В XVII веке почти завершается второй период истории русской иконописи, «московский». Постепенно развивая и усовершенствуя технические приемы новгородской школы, москвичи придают ликам своих икон оттенок умиления, сменяющий новгородскую суровость. Колорит проникается светлыми тонами и оттенками, начинает приближаться к живописному в подлинном значении слова. Рисунок становится тоньше, увереннее и ближе к действительности. Вообще, в отношении тонкости письма и изящества отделки московский период далеко оставляет за собою неуклюжий и грубоватый новгородский.
Центром иконописного дела является московская царская школа иконописцев, в которой работают лучшие мастера-новаторы.
Царская иконописная школа уже не столь строго руководствуется древними образцами: пишет иконы в новом, так-называемом «фряжском» стиле.
«Молодые или моложавые лица, светлые, легкие колеры одежд, блестящие парчевые ризы, округлые лица, полные тихой благости движения, покойно-величавые образы старцев, – все это, вместе с цветистостью красок, подкупало в свое время», говорит Н. П. Кондаков.
Знатоки русской иконописи различают, впрочем, целый ряд различных иконописных школ этой эпохи: есть иконы так-называемых «строгоновских писем», «архангельских», «фряжских» и т. п.
Новшества иконописного дела все еще смущают, однако, благочестивые умы. В 1669 году издается окружная царская грамота «об иконном писании», пытающаяся установить своего рода контроль или цензуру над иконописью в лице царских иконописцев.
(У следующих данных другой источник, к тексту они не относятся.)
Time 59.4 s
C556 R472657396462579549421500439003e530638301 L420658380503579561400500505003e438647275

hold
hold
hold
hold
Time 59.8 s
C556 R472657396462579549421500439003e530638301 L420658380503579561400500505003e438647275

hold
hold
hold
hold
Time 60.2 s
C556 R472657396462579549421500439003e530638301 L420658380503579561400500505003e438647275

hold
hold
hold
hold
В 1674 году грамота патриарха Хакима грозит жестокими наказаниями продавцам бумажных печатных гравированных икон, как русских, так и в особенности иностранных, напечатанных «неистово и неправо, на подобия лиц своей страны и в одеждах своестранных немецких».
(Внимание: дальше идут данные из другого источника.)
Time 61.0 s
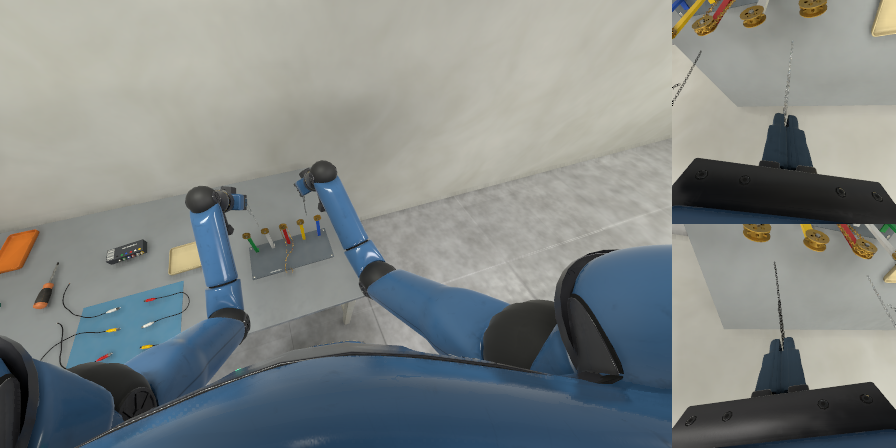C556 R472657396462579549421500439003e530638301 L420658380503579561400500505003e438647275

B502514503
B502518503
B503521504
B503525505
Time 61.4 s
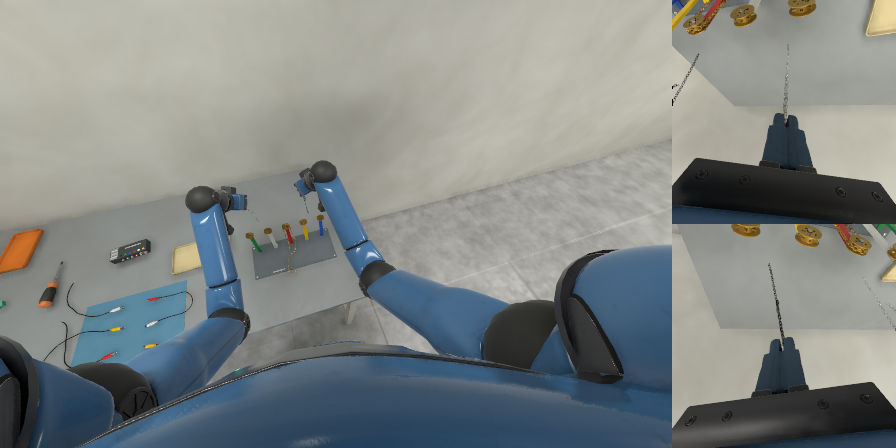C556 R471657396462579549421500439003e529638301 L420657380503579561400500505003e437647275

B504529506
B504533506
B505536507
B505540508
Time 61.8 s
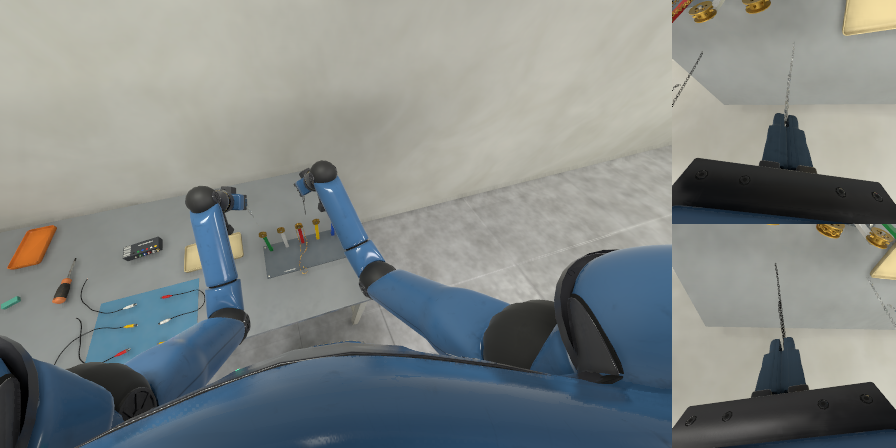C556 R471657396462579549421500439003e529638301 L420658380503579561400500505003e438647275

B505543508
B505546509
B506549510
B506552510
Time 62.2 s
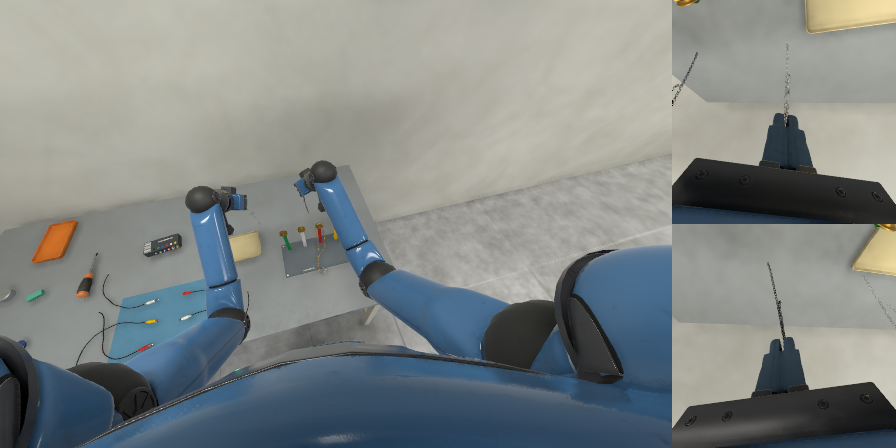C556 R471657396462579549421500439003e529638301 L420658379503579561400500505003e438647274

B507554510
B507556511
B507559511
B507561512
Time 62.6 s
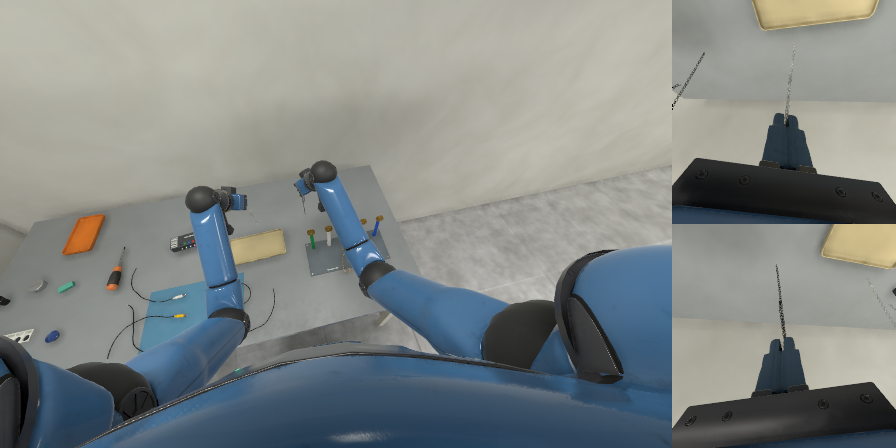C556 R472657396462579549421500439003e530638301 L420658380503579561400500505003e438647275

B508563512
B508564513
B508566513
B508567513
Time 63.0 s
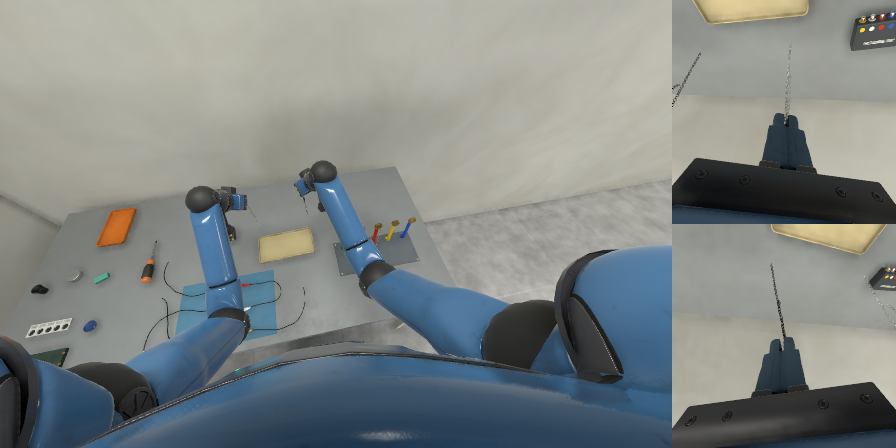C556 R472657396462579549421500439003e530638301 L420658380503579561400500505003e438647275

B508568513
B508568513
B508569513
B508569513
Но уступка духу времени неизбежна и бесповоротна. Борьба допустима только с крайностями, с неразумными увлечениями. Возврат к былому, новгородскому «темнописанию» уже невозможен: иконопись твердо вступила на новый путь. Во главе этого движения стоит даровитый иконописец Симон Ушаков.
Симон Ушаков
Глава московской иконописной школы и знаменитейший из мастеров XVII века Симон Федорович Ушаков (1626–1686) был, можно сказать, первым русским художником. Правда, картин в современном смысле слова он не мог создать и не создал, но именно он внес в угасавшую и вырождавшуюся от беспрерывного копирования русскую иконопись начала подлинного искусства, ввел в нее элементы красоты, права которой он так усердно защищал среди современников. И его талант был признан всеми. Ушаков не только сам беспрерывно трудился, но и стоял во главе всех живописных работ эпохи; надзору «иконника Симона Федорова» поручались всякие работы не только живописные, но вообще требовавшие услуг рисовальщика. Он писал иконы, составлял всевозможные рисунки для стенных росписей, знамен, ювелирных работ, шитья, даже для монет, гравировал, чертил планы, карты…
Лучшие иконы Ушакова находятся в московской церкви Грузинской Богоматери, в приходе которой он и жил.